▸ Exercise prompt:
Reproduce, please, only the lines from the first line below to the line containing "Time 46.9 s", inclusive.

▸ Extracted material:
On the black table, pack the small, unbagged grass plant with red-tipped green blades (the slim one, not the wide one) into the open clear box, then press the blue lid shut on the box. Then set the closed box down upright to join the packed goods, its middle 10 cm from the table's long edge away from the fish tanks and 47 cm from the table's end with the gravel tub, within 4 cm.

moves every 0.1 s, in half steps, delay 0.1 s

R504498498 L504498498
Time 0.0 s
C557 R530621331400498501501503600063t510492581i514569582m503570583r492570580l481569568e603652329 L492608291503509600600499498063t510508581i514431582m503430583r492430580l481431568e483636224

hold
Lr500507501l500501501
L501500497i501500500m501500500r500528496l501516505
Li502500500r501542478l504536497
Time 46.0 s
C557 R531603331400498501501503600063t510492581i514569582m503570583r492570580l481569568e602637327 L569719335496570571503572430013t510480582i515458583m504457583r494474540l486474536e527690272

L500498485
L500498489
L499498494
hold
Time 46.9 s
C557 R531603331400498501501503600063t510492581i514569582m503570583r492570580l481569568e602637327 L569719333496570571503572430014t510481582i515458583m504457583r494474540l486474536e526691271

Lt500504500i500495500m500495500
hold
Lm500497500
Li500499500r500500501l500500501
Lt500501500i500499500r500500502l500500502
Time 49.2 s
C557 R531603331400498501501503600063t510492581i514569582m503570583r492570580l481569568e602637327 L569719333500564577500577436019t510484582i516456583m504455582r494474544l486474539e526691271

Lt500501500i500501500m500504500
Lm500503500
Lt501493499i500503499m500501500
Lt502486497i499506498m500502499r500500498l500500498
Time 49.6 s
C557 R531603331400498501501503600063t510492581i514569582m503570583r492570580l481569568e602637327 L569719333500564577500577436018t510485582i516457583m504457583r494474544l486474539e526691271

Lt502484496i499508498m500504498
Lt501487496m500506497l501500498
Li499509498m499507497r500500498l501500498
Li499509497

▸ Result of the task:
On the black table, pack the small, unbagged grass plant with red-tipped green blades (the slim one, not the wide one) into the open clear box, then press the blue lid shut on the box. Then set the closed box down upright to join the packed goods, its middle 10 cm from the table's long edge away from the fish tanks and 47 cm from the table's end with the gravel tub, within 4 cm.

moves every 0.1 s, in half steps, delay 0.1 s

R504498498 L504498498
Time 0.0 s
C557 R530621331400498501501503600063t510492581i514569582m503570583r492570580l481569568e603652329 L492608291503509600600499498063t510508581i514431582m503430583r492430580l481431568e483636224

hold
Lr500507501l500501501
L501500497i501500500m501500500r500528496l501516505
Li502500500r501542478l504536497
Time 46.0 s
C557 R531603331400498501501503600063t510492581i514569582m503570583r492570580l481569568e602637327 L569719335496570571503572430013t510480582i515458583m504457583r494474540l486474536e527690272

L500498485
L500498489
L499498494
hold
Time 46.9 s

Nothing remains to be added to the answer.